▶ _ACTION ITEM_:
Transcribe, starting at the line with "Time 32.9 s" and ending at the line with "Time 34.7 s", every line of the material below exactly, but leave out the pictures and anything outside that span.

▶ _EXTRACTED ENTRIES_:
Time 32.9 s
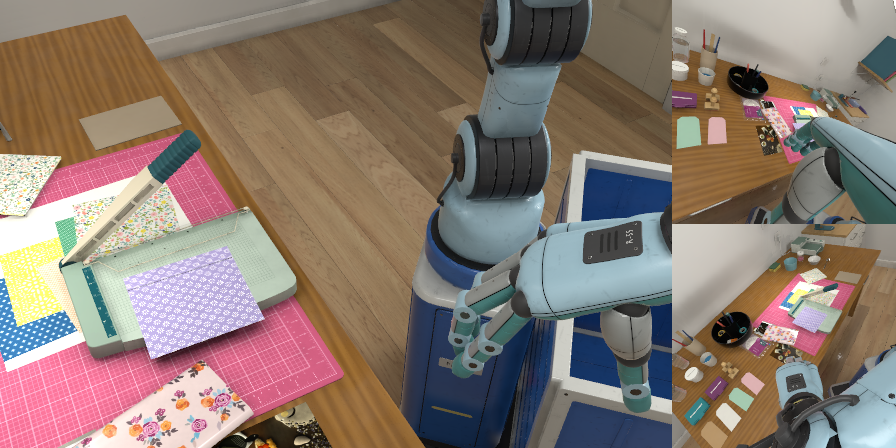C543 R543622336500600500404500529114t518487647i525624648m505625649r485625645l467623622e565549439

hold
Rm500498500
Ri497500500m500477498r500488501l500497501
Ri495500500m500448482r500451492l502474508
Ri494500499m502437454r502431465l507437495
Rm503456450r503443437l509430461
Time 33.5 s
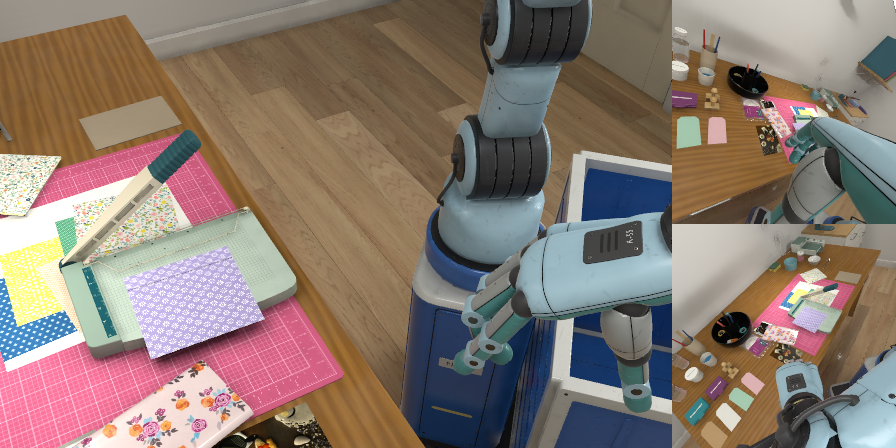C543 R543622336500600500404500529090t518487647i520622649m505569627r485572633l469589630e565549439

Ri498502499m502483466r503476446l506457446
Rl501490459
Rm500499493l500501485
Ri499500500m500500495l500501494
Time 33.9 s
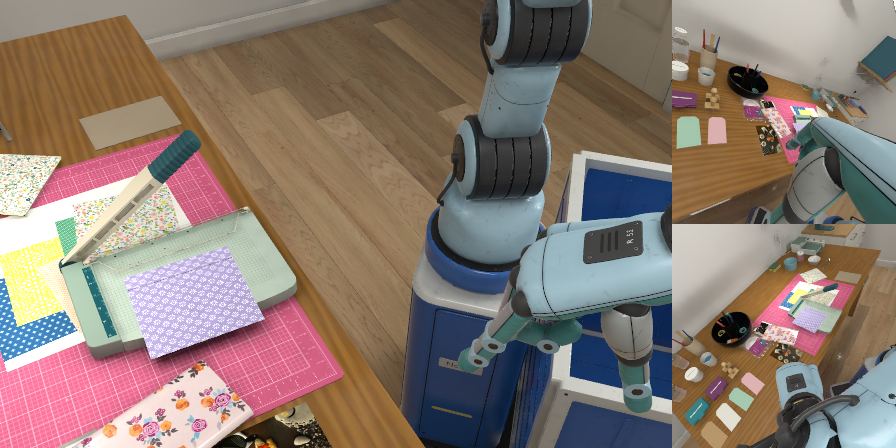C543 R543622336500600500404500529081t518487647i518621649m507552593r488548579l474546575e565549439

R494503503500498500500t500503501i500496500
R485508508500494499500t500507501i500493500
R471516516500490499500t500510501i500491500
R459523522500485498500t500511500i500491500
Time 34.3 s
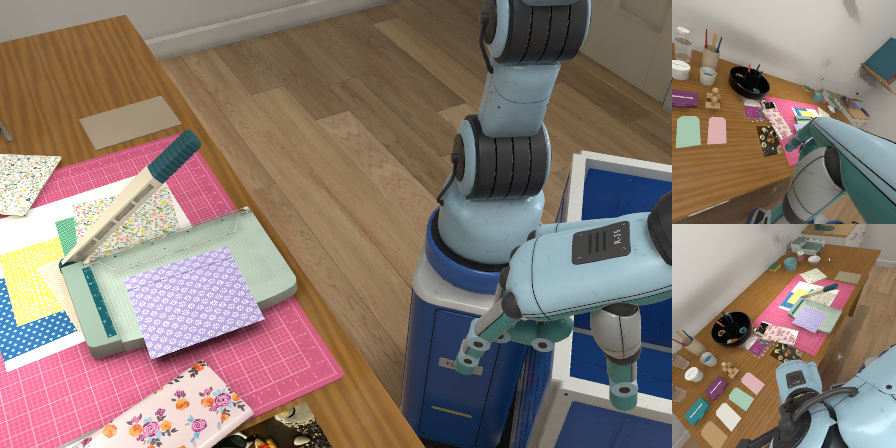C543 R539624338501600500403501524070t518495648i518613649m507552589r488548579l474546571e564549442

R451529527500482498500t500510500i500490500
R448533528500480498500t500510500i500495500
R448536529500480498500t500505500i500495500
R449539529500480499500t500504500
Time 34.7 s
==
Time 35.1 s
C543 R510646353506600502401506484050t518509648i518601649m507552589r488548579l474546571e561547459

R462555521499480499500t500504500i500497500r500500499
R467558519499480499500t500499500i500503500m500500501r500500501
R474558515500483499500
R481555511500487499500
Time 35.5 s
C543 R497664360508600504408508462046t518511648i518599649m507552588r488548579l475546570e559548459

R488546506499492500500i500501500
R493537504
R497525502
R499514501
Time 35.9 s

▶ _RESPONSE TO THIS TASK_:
Time 32.9 s
C543 R543622336500600500404500529114t518487647i525624648m505625649r485625645l467623622e565549439

hold
Rm500498500
Ri497500500m500477498r500488501l500497501
Ri495500500m500448482r500451492l502474508
Ri494500499m502437454r502431465l507437495
Rm503456450r503443437l509430461
Time 33.5 s
C543 R543622336500600500404500529090t518487647i520622649m505569627r485572633l469589630e565549439

Ri498502499m502483466r503476446l506457446
Rl501490459
Rm500499493l500501485
Ri499500500m500500495l500501494
Time 33.9 s
C543 R543622336500600500404500529081t518487647i518621649m507552593r488548579l474546575e565549439

R494503503500498500500t500503501i500496500
R485508508500494499500t500507501i500493500
R471516516500490499500t500510501i500491500
R459523522500485498500t500511500i500491500
Time 34.3 s
C543 R539624338501600500403501524070t518495648i518613649m507552589r488548579l474546571e564549442

R451529527500482498500t500510500i500490500
R448533528500480498500t500510500i500495500
R448536529500480498500t500505500i500495500
R449539529500480499500t500504500
Time 34.7 s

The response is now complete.